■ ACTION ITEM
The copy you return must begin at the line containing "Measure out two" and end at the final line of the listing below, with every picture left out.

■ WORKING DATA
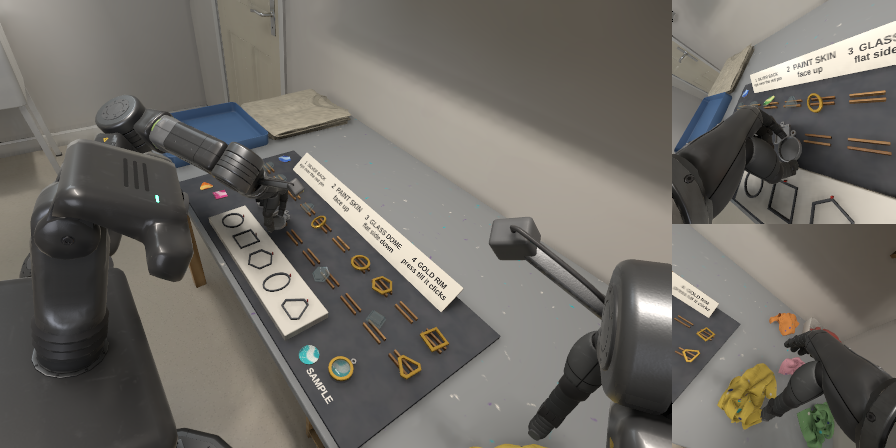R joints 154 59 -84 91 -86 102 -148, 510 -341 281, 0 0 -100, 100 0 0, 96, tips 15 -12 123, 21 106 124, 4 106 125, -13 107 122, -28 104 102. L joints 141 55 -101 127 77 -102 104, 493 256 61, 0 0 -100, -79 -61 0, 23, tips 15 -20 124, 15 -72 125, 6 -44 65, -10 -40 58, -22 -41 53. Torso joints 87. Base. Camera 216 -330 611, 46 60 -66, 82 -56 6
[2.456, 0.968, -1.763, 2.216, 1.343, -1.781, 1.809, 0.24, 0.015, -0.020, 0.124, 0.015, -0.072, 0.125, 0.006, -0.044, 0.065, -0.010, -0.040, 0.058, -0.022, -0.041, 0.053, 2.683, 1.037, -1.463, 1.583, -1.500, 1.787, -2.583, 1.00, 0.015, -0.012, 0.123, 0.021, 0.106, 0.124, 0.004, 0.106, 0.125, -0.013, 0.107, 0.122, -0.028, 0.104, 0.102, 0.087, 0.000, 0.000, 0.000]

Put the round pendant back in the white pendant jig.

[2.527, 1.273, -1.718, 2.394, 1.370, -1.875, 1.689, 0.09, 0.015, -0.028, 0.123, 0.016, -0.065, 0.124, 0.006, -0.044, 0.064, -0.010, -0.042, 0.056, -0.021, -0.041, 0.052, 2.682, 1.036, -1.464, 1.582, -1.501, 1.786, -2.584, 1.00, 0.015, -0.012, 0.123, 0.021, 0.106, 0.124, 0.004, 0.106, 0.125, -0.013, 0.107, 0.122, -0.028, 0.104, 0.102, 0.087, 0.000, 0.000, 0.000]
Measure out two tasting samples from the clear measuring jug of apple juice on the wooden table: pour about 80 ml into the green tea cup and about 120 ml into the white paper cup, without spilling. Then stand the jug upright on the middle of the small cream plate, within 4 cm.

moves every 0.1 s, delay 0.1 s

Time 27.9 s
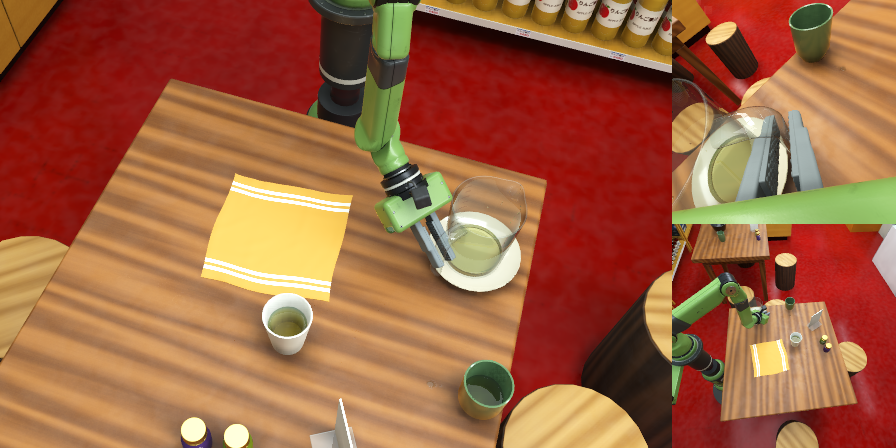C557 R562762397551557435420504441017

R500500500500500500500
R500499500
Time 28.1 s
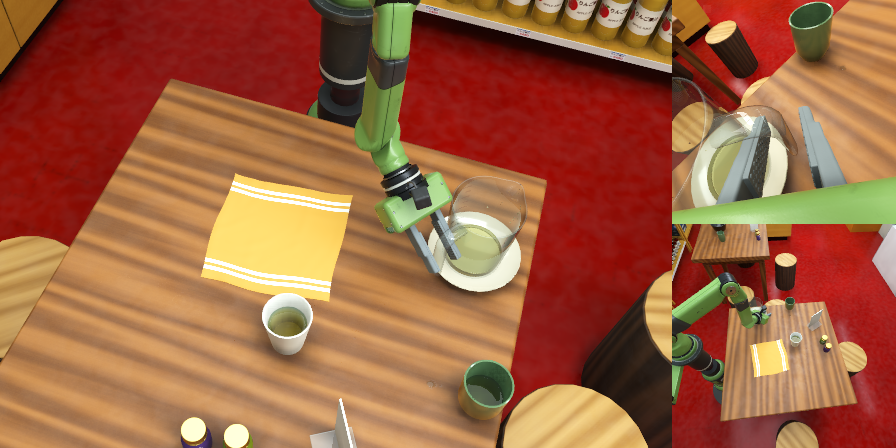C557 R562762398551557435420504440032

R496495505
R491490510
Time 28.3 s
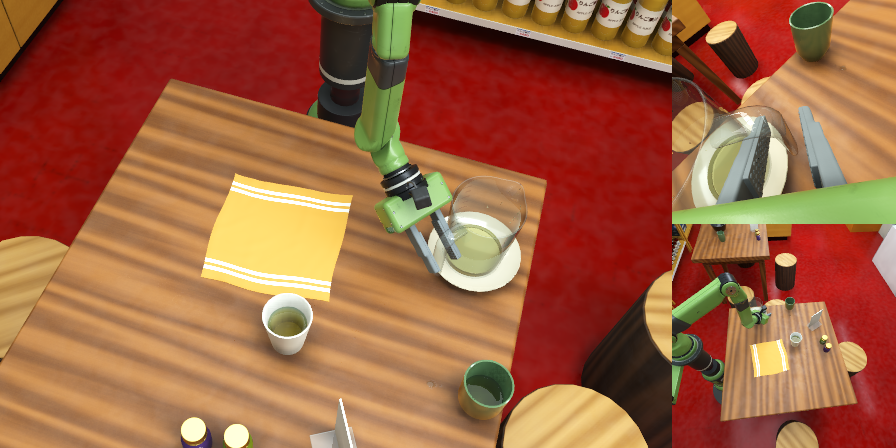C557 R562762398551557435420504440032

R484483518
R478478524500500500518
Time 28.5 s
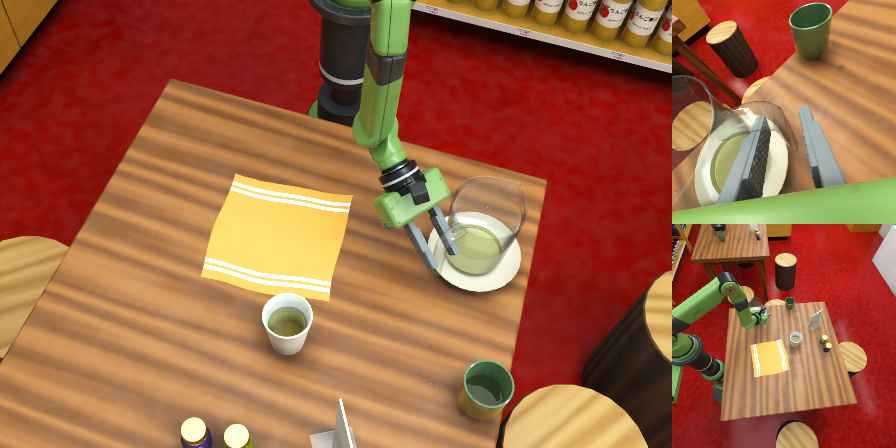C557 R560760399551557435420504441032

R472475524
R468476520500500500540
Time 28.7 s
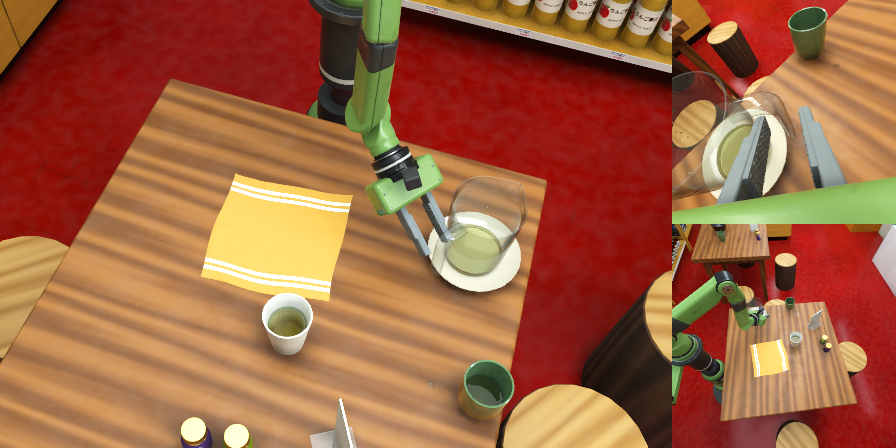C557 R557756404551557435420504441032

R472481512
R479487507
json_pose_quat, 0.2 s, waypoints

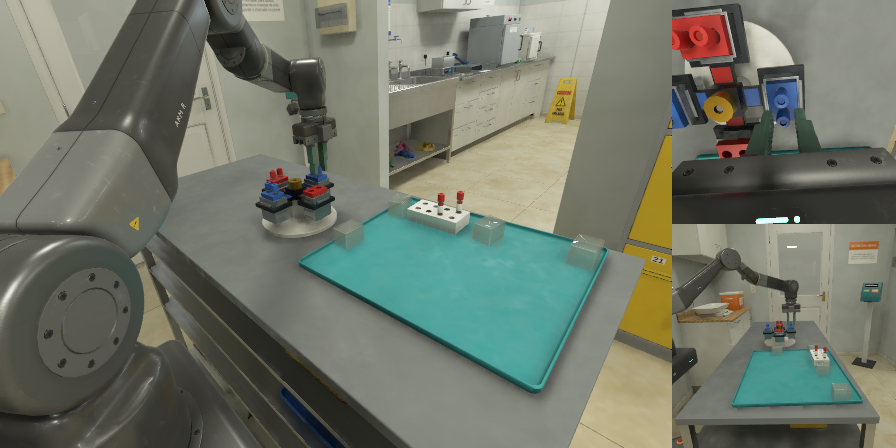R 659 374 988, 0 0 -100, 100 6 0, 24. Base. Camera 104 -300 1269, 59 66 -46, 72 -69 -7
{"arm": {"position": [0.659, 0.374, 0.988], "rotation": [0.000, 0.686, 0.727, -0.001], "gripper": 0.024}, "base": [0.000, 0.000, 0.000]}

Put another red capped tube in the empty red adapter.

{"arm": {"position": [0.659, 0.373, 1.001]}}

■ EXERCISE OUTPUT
Measure out two tasting samples from the clear measuring jug of apple juice on the wooden table: pour about 80 ml into the green tea cup and about 120 ml into the white paper cup, without spilling. Then stand the jug upright on the middle of the small cream plate, within 4 cm.

moves every 0.1 s, delay 0.1 s

Time 27.9 s
C557 R562762397551557435420504441017

R500500500500500500500
R500499500
Time 28.1 s
C557 R562762398551557435420504440032

R496495505
R491490510
Time 28.3 s
C557 R562762398551557435420504440032

R484483518
R478478524500500500518
Time 28.5 s
C557 R560760399551557435420504441032

R472475524
R468476520500500500540
Time 28.7 s
C557 R557756404551557435420504441032

R472481512
R479487507
json_pose_quat, 0.2 s, waypoints

R 659 374 988, 0 0 -100, 100 6 0, 24. Base. Camera 104 -300 1269, 59 66 -46, 72 -69 -7
{"arm": {"position": [0.659, 0.374, 0.988], "rotation": [0.000, 0.686, 0.727, -0.001], "gripper": 0.024}, "base": [0.000, 0.000, 0.000]}

Put another red capped tube in the empty red adapter.

{"arm": {"position": [0.659, 0.373, 1.001]}}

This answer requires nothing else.